Remember when New York was doomed? The first wave of the Covid-19 pandemic hit the city like a hammer, killing more than 20,000 New Yorkers within months. And many commentators have argued that it’s New York’s way of life — particularly its exceptionally high population density and reliance on public transportation — that makes it so vulnerable.
In the end, however, this was all wrong. New York suffered a lot in the beginning because it’s still America’s main gateway to the world, so it was heavily infected first, at a time when we didn’t know much about how to protect us from coronavirus. Since then, the city has done quite well on the health front.
However, it has not done so well on the economic front. And so snags a tale that’s relevant not just to New York, but to blue America in general.
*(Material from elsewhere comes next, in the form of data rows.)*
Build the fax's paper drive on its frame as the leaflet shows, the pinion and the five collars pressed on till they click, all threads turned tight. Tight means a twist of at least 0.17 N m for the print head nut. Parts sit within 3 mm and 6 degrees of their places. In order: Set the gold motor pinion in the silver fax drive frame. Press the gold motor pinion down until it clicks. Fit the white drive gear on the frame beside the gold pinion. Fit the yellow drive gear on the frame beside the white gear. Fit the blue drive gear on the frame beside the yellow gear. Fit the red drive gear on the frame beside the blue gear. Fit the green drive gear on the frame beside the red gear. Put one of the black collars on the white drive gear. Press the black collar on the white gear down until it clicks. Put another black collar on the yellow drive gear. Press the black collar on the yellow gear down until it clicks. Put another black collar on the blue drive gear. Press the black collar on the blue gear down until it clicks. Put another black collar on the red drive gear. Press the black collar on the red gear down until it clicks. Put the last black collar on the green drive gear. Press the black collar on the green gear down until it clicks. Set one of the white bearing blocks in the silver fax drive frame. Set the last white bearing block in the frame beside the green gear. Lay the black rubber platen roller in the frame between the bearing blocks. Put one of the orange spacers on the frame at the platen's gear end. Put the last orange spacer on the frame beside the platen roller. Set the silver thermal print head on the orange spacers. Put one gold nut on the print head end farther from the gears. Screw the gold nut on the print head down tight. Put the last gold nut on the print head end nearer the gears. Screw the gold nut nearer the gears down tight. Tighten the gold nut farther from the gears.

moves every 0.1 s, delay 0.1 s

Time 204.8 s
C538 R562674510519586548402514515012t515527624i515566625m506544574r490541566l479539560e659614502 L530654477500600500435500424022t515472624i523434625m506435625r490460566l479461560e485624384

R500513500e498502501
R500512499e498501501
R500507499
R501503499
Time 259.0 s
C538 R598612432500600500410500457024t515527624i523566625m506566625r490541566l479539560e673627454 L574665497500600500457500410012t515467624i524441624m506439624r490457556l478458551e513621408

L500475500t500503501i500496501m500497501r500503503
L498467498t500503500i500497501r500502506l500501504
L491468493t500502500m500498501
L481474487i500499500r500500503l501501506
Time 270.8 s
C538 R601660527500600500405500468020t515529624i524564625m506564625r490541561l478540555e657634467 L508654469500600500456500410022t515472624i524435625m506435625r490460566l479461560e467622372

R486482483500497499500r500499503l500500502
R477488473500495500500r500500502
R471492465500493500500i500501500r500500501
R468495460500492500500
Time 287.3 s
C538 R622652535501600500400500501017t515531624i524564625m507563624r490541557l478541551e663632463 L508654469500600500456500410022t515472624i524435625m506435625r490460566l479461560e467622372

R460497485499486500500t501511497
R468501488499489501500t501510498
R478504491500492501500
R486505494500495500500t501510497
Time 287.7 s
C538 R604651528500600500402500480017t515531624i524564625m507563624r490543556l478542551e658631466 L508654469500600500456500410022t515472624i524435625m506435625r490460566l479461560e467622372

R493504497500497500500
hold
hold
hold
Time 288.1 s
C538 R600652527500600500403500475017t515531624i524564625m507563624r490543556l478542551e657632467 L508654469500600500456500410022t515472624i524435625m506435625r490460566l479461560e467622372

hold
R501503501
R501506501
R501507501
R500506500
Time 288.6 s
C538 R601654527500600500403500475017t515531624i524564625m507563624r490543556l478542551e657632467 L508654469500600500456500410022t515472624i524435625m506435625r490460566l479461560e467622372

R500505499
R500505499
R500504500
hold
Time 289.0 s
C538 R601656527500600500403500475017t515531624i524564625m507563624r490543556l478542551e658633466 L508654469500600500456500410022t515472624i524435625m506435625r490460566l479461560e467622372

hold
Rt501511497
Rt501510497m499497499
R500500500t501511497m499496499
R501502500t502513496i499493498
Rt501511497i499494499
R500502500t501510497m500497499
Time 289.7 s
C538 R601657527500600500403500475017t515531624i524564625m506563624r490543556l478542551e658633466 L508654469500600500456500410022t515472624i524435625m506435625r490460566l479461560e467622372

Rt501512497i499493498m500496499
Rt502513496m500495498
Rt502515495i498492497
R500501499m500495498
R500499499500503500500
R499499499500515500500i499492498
About the pandemic: During the Delta wave, the combination of high vaccination rates, widespread mask-wearing, and public health precautions — there’s not much you can do indoors in the Big Apple without showing your vaccination card — helped make New York one of the safest places in America, suffering from a far lower Covid-related death rate than rural counties or sprawling car-dependent cities like Dallas. The Omicron wave also hit New York first, but appears to be receding rapidly.
And flying away rental rates, which appear to be more or less back to their pre-pandemic levels, suggest that New York is once again seen as an attractive place to live. Sorry, but I can’t help quoting the investment manager who said, “The main problem with moving to Florida is that you have to live in Florida.”
Indeed, New York is a great place to live – if you can afford the cost of housing. This last point, however, is a problem, and it is the root of the city’s slow economic recovery.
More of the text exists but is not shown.